Davi, Golias e o destino do Sol

Marcelo Gleiser

    O Sol, como qualquer outra estrela, não brilhará para sempre: em aproximadamente cinco bilhões de anos ele esgotará suas reservas de combustível e entrará em fase de decadência, pontuada pelos mais diversos efeitos cataclísmicos. Isso porque estrelas passam suas vidas combatendo a própria implosão que sua gravidade lhes impõe. Imagine uma pessoa deitada sobre um colchão de molas. Quanto mais pesada for essa pessoa, ou melhor, quanto maior for a sua massa, mais as molas terão de trabalhar para contrabalançar o colapso do colchão.

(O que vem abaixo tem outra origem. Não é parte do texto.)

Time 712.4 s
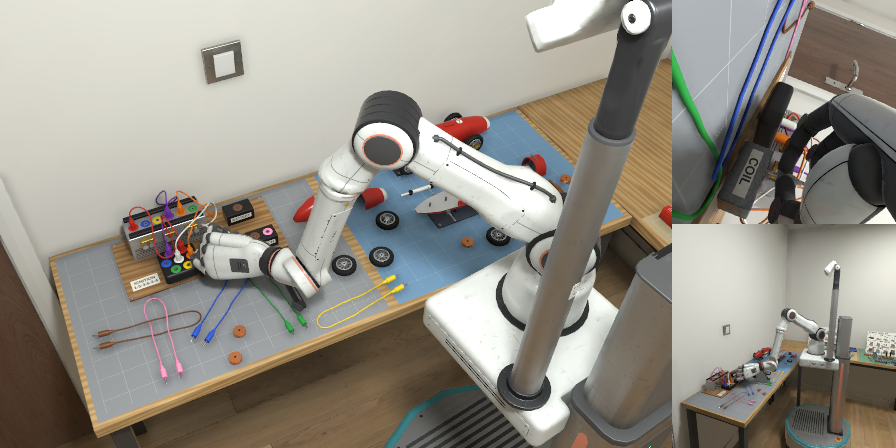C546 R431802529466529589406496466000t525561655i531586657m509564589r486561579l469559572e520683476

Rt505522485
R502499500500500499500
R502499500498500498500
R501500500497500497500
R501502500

O mesmo acontece com o Sol. Se nós o representarmos como uma cebola gigante, camada sobre camada, as camadas superiores exercerão uma enorme força gravitacional sobre as inferiores, equivalentes ao colchão sob uma ou mais pessoas. É na região central do Sol que as absurdas energias que contrabalançam a pressão gravitacional são produzidas, por meio do processo de fusão nuclear, o mesmo que causa as explosões das bombas de hidrogênio.

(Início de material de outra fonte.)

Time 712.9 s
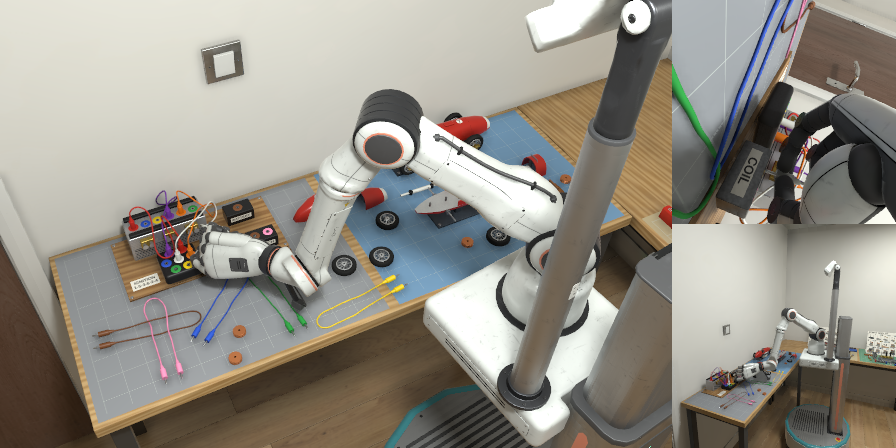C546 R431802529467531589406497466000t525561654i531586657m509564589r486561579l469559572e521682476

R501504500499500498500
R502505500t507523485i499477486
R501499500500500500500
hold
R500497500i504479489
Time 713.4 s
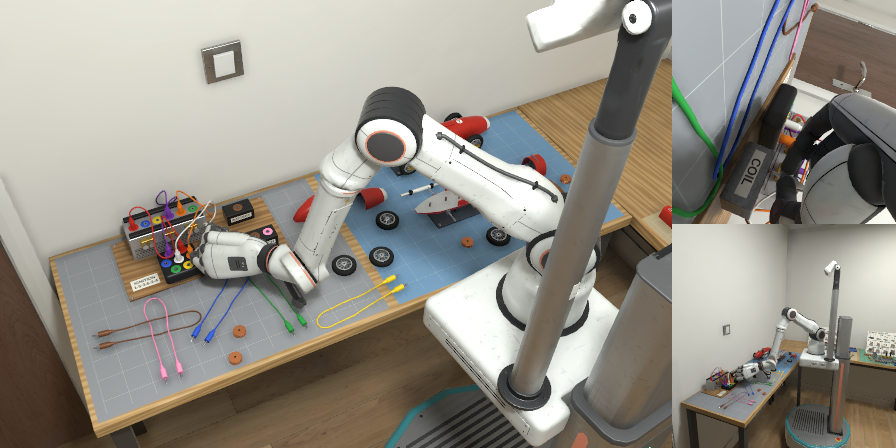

Portanto, a existência do Sol se deve a esse equilíbrio entre sua tendência a implodir, devido à sua enorme massa, e a explodir, devido à fusão nuclear de hidrogênio na região central.

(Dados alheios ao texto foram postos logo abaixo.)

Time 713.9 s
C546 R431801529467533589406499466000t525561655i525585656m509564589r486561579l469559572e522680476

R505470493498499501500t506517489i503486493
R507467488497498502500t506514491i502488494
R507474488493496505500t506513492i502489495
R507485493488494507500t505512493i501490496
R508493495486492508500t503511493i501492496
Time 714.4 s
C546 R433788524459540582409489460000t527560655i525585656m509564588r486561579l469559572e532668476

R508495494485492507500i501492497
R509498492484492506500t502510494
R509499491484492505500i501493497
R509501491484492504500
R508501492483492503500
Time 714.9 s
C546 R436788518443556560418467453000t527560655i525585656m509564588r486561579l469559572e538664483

Fusão em quê? O hidrogênio se transforma no segundo elemento mais leve, o hélio. Essa mudança revela de forma belíssima a transformação de massa em energia prevista na teoria da relatividade de Einstein, encapsulada na famosa fórmula E=mc2. Basicamente, a massa do produto final das reações de fusão é menor do que a massa dos produtos iniciais, e o excesso é convertido em radiação. Se o Sol, em um ato desesperado de autocanibalismo, usa sua própria matéria para produzir a energia necessária para sua estabilidade, o que acontecerá quando ele devorar todas as suas entranhas, isto é, quando ele tiver convertido todo o hidrogênio de sua região central em hélio?

A resposta mais curta é que ele começará a fundir o hélio em outro elemento, no caso, o carbono. Mas vários efeitos extremamente dramáticos acontecem entre as duas fusões (hélio e carbono), incluindo a transformação do Sol em uma estrela do tipo "gigante vermelha", cujo raio será maior do que a órbita de Mercúrio. Expansões estelares desse tipo ocorrem quando o calor gerado em seu interior é maior do que a implosão gravitacional pode contrabalançar. Eu espero que a essa altura já tenhamos colonizado outras partes da galáxia; caso contrário, esse será o fim da vida na Terra.

Enquanto o envelope da estrela cresce, sua região central encolhe devido à sua gravidade, já que a fusão de hélio ainda não começou. A pressão é tão grande que os elétrons não circulam mais em torno dos núcleos atômicos, mas movem-se livremente no meio da congestão. A um certo ponto, um novo efeito passa a ser importante, o Davi que irá derrotar o gigante Golias. Segundo a física quântica, elétrons e outras partículas, como o próton e o nêutron, são extremamente anti-sociais e tentam se evitar ao máximo. De fato, esse efeito de repulsão é conhecido como o Princípio de Exclusão de Pauli, proposto pelo físico austríaco Wolfgang Pauli em 1925. Quando elétrons são forçados a coexistir em volumes muito pequenos, como nas regiões centrais de estrelas em crise, eles reagem movendo-se a altíssimas velocidades, criando uma enorme contrapressão. O colapso da estrela é detido por um efeito que ocorre na escala subatômica, o micro balanceando o macro.

Esse efeito torna-se crucial no estágio final de evolução do Sol. Após curto período de fusão de hélio em carbono, a região central, agora rica em carbono, não consegue fundir-se em outro elemento mais pesado (para estrelas mais maciças que o Sol, isso não ocorre). Ela continua a contrair-se devido à sua própria gravidade até que os elétrons digam: "Chega de aperto!", reagindo de forma que o colapso pára e os restos da estrela encontram sua paz final.

Essa bola de carbono e elétrons, do tamanho da Terra e com metade da massa do Sol, chama-se "anã branca". Ela continuará a resfriar-se até desaparecer na escuridão do espaço. Fria, mas com a dignidade de quem brilhou por dez bilhões de anos.


Marcelo Gleiser é professor de física teórica do Dartmouth College, em Hanover (EUA), e autor do livro "Retalhos Cósmicos".